Greta

Julia Dixon Evans

26.10.16

We’ve always woken before the sun, she and I. Until the morning the bed is empty when I wake up, Greta already on the back porch in her underwear. I watch her from the kitchen door, the way her arms flex to reach idly for her coffee. From here she looks fine.

“How long have you been out here?”

She startles. She doesn’t answer.

“Did you ever come to bed?”

She doesn’t answer. I don’t remember when we stopped talking to each other.

“There’s more coffee,” is all she says.

#

The next time the bed is empty when I wake up, Greta’s outside, splayed out naked on the back porch, trembling in her sleep. I want to pick her up, carry her inside like a husband is supposed to do, but I honestly don’t know how she’d react. The last time she voluntarily touched me was six weeks ago, a cool hand on my arm at a dinner party. I don’t remember the last time I saw her naked and I feel like I shouldn’t look at her for as long as I do. I’m so frustrated I feel like I could jerk off right now, standing above my sad, unconscious wife on the porch. I touch my dick through my underwear but I don’t get hard. I go back inside. I dress for work. I make breakfast for one. Coffee for one.

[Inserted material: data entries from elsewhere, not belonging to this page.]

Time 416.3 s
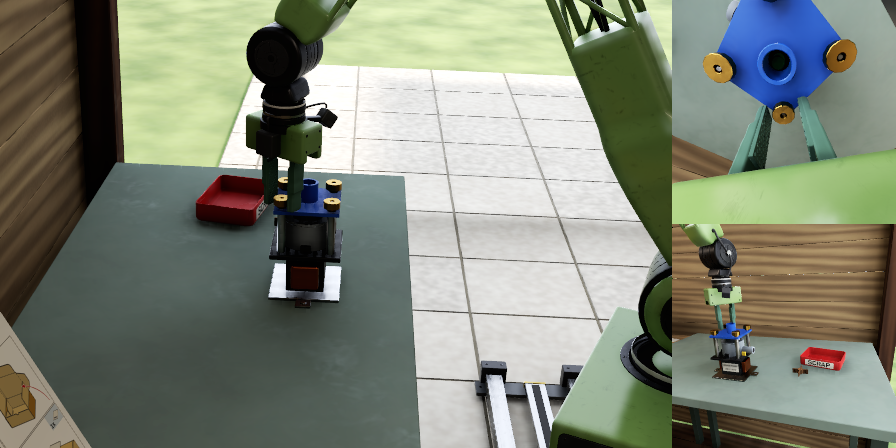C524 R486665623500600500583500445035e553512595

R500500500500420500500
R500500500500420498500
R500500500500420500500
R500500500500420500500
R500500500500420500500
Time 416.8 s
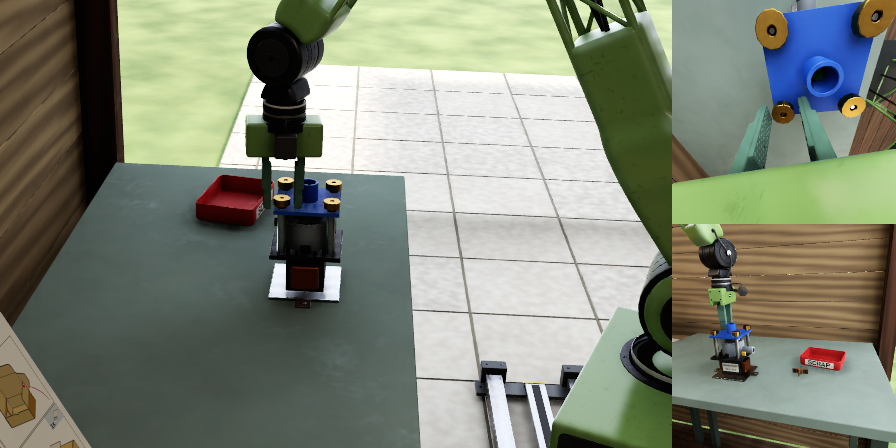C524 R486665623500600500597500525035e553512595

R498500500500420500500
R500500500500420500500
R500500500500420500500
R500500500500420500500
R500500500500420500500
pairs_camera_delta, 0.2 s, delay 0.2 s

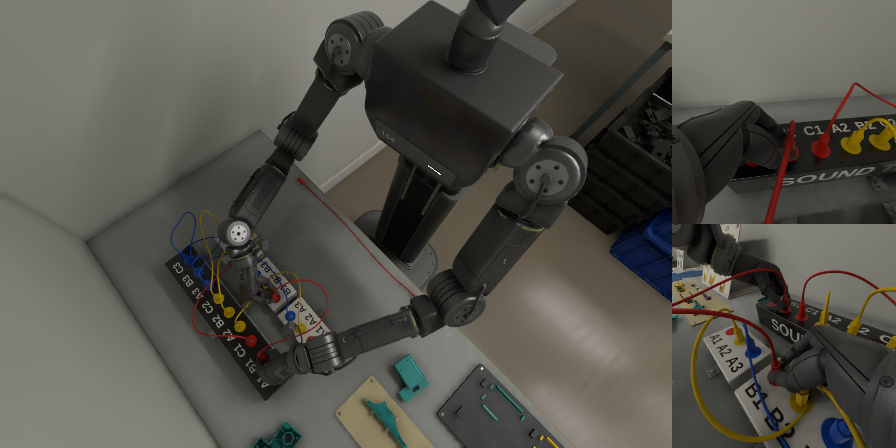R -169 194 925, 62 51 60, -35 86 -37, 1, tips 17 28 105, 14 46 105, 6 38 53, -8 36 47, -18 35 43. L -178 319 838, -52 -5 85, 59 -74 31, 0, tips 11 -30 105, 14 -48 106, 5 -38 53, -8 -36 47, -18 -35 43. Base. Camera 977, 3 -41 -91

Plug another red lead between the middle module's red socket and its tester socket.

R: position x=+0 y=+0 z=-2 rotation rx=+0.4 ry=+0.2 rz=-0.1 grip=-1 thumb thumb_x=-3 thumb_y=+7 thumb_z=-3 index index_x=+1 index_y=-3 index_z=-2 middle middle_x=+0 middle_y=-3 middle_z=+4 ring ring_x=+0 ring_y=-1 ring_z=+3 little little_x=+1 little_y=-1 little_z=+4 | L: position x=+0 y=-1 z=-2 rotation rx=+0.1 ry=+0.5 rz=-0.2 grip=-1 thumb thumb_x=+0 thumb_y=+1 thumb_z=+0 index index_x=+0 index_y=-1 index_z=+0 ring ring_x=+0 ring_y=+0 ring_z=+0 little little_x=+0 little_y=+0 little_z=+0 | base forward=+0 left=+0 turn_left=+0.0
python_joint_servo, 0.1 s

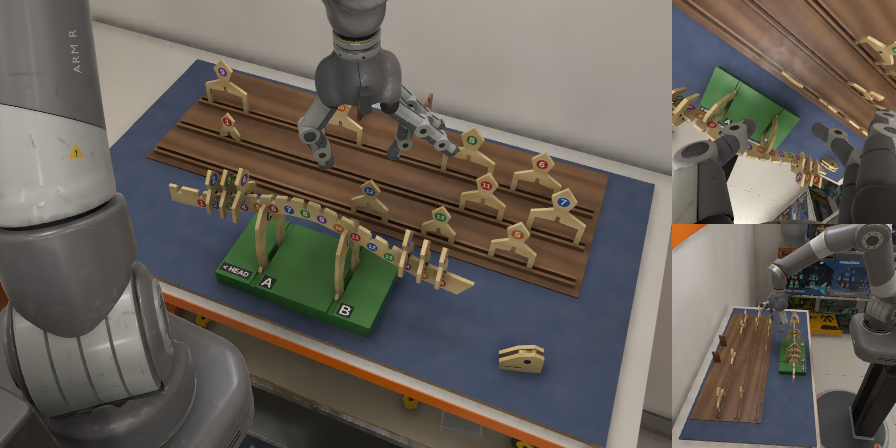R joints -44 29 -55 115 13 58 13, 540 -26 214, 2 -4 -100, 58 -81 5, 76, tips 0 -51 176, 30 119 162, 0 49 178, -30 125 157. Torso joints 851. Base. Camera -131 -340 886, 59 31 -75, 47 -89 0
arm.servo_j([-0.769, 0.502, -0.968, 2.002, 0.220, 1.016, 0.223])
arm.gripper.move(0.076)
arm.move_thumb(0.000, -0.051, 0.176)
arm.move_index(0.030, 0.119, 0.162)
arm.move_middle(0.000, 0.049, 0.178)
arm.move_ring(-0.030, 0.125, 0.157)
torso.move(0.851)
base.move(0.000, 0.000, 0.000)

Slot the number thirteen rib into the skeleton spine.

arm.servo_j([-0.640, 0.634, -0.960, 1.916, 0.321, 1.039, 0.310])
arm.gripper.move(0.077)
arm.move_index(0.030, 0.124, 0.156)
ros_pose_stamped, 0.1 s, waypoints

I don’t even bring her a blanket.

#

I start sleeping with my friend Hira the following week. She’s so vibrant, so into me. We make eye contact when we talk, when we clink glasses, when we fuck. I wonder how long it would take until Hira doesn’t talk or touch me. I wonder how long until Hira lies naked on the back porch the entire night.

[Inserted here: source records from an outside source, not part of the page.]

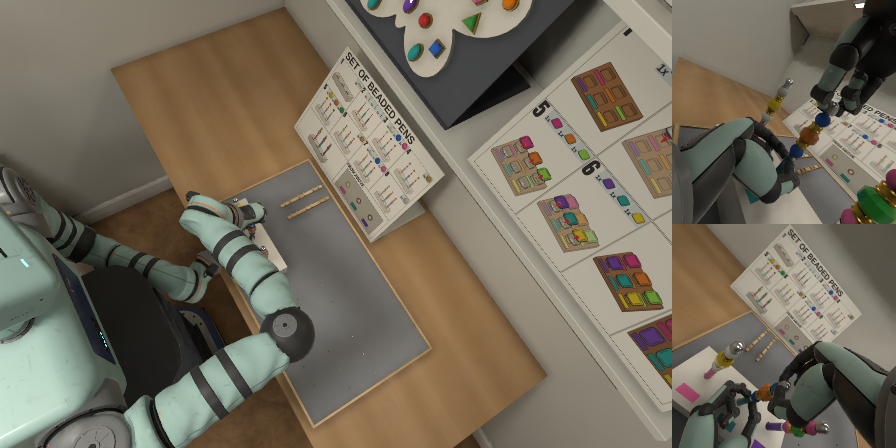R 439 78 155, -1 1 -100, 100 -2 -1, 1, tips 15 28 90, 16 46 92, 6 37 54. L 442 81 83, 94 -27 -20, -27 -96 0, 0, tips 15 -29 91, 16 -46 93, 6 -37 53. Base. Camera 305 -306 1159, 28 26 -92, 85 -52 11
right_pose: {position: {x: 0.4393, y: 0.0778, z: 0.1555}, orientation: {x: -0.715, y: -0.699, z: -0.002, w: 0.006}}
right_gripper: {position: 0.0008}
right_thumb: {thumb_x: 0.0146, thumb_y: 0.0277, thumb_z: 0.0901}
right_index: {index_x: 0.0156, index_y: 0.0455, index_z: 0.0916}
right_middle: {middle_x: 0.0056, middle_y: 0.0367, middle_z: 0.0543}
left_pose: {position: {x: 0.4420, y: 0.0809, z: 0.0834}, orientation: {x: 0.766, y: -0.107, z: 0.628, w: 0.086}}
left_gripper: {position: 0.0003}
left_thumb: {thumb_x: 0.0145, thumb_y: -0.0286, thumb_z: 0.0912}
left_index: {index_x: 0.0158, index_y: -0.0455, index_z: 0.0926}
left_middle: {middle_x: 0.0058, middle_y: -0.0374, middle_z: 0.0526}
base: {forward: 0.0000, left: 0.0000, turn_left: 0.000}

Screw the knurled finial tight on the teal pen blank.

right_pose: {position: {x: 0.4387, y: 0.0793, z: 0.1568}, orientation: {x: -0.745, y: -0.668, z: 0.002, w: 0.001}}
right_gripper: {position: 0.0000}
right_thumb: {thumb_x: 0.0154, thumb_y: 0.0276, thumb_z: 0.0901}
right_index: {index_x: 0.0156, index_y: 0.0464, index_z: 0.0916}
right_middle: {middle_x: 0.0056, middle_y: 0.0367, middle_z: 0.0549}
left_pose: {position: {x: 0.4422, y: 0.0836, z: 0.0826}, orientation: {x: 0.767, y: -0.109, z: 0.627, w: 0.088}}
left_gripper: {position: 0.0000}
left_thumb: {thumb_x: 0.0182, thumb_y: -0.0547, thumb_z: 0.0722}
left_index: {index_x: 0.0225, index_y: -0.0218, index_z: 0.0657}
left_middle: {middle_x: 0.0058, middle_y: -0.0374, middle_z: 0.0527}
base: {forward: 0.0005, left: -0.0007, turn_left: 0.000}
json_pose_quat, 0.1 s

“Spend the night,” she says one night after months of this. “Find a way.”

I don’t look at her face and I realize I’m the one who’ll start this. I’m the one who won’t look at her. I’m the one who won’t speak to her.

“I can’t,” I say.

#

I tell Greta everything and she looks away.

“I know,” she says. “I don’t know what to say.”

“I just—” I start, but I realize I’m about to blame her. “—I’m sorry.”

“It’s okay,” she says. “It’s okay. I love you,” she says in the way we say it to each other every day without touching, without love.

#

The next morning I’ll wake before the sun and I’ll look to my side and maybe she’ll be there and if she’s not she’ll be on the porch and it’s like a game now.